第6話:種馬騎士、寝坊した皇女を起こす


「——起きろ、フィアールカ」


 ベッドに埋もれた皇女の肩を、ラスは乱暴に揺さぶった。

 ラスが筆頭皇宮衛士として皇宮内で迎えた、初めての朝だ。


 名残惜しそうにのろのろと瞼を開けたフィアールカが、ラスを見上げてふわりと笑う。咲き誇る銀色の花弁を思わせる可憐な微笑。普段の抜け目のない彼女とは別人のような幼い表情だ。


「できれば、目覚めのキスで起こして欲しかったね」


 ふにゃふにゃとした寝起きの声で、フィアールカが可愛らしく抗議した。

 寝間着代わりに羽織ったシャツの胸元がはだけて、彼女の素肌がのぞいている。その肌に触れたい欲求を抑えて、ラスはうんざりと溜息をついた。

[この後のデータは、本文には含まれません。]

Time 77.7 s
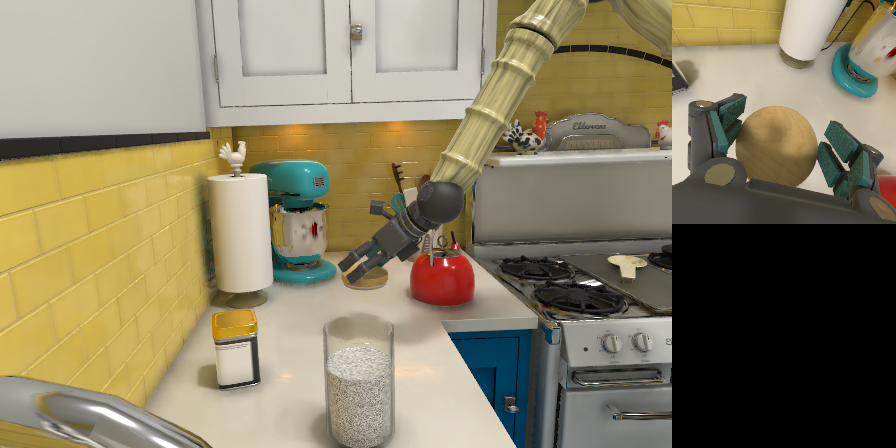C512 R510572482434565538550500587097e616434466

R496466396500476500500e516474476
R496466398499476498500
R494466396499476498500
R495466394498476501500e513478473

「悪いがそんな気分じゃないんだ。こっちはまだ頭が混乱してるんでな」


「混乱してる? どうして?」


「死んだと思っていた元恋人が生きてて、生きてるはずだった友人が代わりに死んでたんだ。そんな状況、すんなり受け入れられるわけないだろ」


「もしかして怒っているのかい? 私が生きていることを、きみに知らせなかったから」


 ふふっ、と笑うような吐息を洩らして、フィアールカがからかうように訊いてくる。

 ラスは、ふて腐れたように唇を歪めてうなずいた。


「当然だろ。こっちは二年間ずっと騙されてたんだぞ」


「あのねえ、それに関して言わせてもらえば、私がこれまでいったい何回、きみを皇宮に呼び出そうとしたと思ってるんだい?」


 フィアールカが拗ねた子供のように唇を尖らせる。


「おまけにいくら私が死んだと思ったからって、娼館に入り浸るのはさすがにどうかと思うね。しかもそれだけでは飽き足らずにあちこちの女に手を出して、報告を聞いた私がどれだけイラついたことか。こっちはアルのふりをして、毎日、政務に忙殺されていたというのに」


「あー……」


 ラスは決まり悪げな表情を浮かべて、目を逸らした。


「言い訳はしない。好きになじってくれ」


「まあね、フォン・シジェルのやったことだから、きみを責めても仕方ないのはわかってるよ。それに正直、きみの行動が役に立ったのも事実だしね」


「役に立った?」


 ラスが怪訝そうに訊き返す。フィアールカは寝転んだまま投げやりに苦笑した。


「婚約者を亡くしたショックで娼館通いをしているきみを見たら、実は私が生きているなんて誰も思わないからね。おかげでいい目眩ましになったよ」


「そうか」


「とはいえ、怒ってないわけじゃないからね。二年分の埋め合わせはしてもらいたいね」


 菫色の目を細めて、銀髪の皇女がラスを睨む。


「埋め合わせ?」


「そうだね。まずは目覚めのキスを要求するよ」


 嫌な予感を覚えて身構えるラスに、皇女は両手を伸ばして悪戯な笑みを浮かべるのだった。


    ■■■■


「——そんな恰好で部屋をうろついていて大丈夫なのか?」


 寝乱れた髪のまま朝食のスープを啜るフィアールカに、ラスが不安な表情を浮かべて訊いた。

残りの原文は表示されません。